Ok. First of all you've assigned too much RAM to the VM. I would reduce the allocation to 2GB.
VBox.log wrote:
00:00:05.512343 Host RAM: 8107MB (7.9GB) total, 3204MB (3.1GB) available
..
00:00:06.192209 RamSize <integer> = 0x0000000100000000 (4 294 967 296, 4 096 MB, 4 GB)
Also, you have a dual core host and assigned both cores to the VM, leaving none for the exclusive use of the host. This means that the VM has the potential to drag down the host.
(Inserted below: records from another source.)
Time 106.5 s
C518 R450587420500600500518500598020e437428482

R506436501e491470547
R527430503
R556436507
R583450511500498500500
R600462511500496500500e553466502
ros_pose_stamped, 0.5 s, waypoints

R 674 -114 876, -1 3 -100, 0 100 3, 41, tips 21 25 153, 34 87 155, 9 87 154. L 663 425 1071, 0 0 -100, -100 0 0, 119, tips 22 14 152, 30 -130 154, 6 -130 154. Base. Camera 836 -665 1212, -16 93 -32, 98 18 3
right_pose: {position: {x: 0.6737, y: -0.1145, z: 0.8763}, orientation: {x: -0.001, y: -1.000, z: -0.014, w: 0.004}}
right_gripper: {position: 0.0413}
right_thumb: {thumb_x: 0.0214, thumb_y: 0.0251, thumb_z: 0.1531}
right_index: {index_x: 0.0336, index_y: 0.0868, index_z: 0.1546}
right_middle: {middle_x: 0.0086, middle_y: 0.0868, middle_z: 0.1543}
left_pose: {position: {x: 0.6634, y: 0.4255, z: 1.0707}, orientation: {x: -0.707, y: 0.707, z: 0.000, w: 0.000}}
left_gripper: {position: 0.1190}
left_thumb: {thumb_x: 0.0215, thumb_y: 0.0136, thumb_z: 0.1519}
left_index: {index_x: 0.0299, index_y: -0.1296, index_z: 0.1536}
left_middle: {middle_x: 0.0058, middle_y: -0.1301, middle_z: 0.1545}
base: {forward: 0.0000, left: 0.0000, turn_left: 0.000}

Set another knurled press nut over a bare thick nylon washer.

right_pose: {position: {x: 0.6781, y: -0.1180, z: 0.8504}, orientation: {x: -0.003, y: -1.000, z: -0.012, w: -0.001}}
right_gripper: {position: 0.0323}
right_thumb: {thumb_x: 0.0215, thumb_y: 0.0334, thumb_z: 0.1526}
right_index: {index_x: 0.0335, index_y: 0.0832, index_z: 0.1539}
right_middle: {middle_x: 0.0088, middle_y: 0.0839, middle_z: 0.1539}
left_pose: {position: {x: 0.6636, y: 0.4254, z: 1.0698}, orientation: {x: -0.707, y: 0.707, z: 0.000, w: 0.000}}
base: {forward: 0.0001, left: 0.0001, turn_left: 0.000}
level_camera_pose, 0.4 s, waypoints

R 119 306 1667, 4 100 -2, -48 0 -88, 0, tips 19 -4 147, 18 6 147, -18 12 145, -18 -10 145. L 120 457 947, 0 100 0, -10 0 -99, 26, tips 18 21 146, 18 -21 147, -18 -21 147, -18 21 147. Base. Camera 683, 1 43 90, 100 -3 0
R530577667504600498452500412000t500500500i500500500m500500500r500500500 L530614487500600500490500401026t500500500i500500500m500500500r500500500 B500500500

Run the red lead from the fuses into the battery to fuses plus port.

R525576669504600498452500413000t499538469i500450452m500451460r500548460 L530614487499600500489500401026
However you had better leave this for now until it becomes certain that its a problem.
Meanwhile, graphics RAM is far too low for any guest that uses a GUI. I'd increase to 64MB.
VBox.log wrote:
00:00:06.192478 VRamSize <integer> = 0x0000000001000000 (16 777 216, 16 MB)
Finally, we get to the boot section.
VBox.log wrote:
00:00:10.596638 VMMDev: Guest Log: BIOS: Boot : bseqnr=1, bootseq=3142
00:00:10.624928 VMMDev: Guest Log: BIOS: Booting from Hard Disk...
00:00:10.717411 VMMDev: Guest Log: int13_harddisk_ext: function 41, unmapped device for ELDL=81
00:00:10.728541 VMMDev: Guest Log: int13_harddisk: function 08, unmapped device for ELDL=81
00:00:42.447903 VMMDev: Guest Log: BIOS: KBD: int09h_handler(): scancode & asciicode are zero?
00:24:42.036205 Changing the VM state from 'RUNNING' to 'SUSPENDING'
This looks like a normal boot, and I note that the VM ran for 24 minutes after that, before being shut down by yourself. I'd say that you have a GRUB problem, not a VirtualBox problem (apart from all the problems described above). So if you fix the problems described above and still can't boot then I would ask on a Linux or GRUB forum. What you may have to do is mount the disk in another VM, and access the grub script to fix what's wrong with it. Typically what's wrong with it, if it ever worked and hasn't been corrupted, is that you cloned a drive, which changes the ID which GRUB is using to identify the boot drive.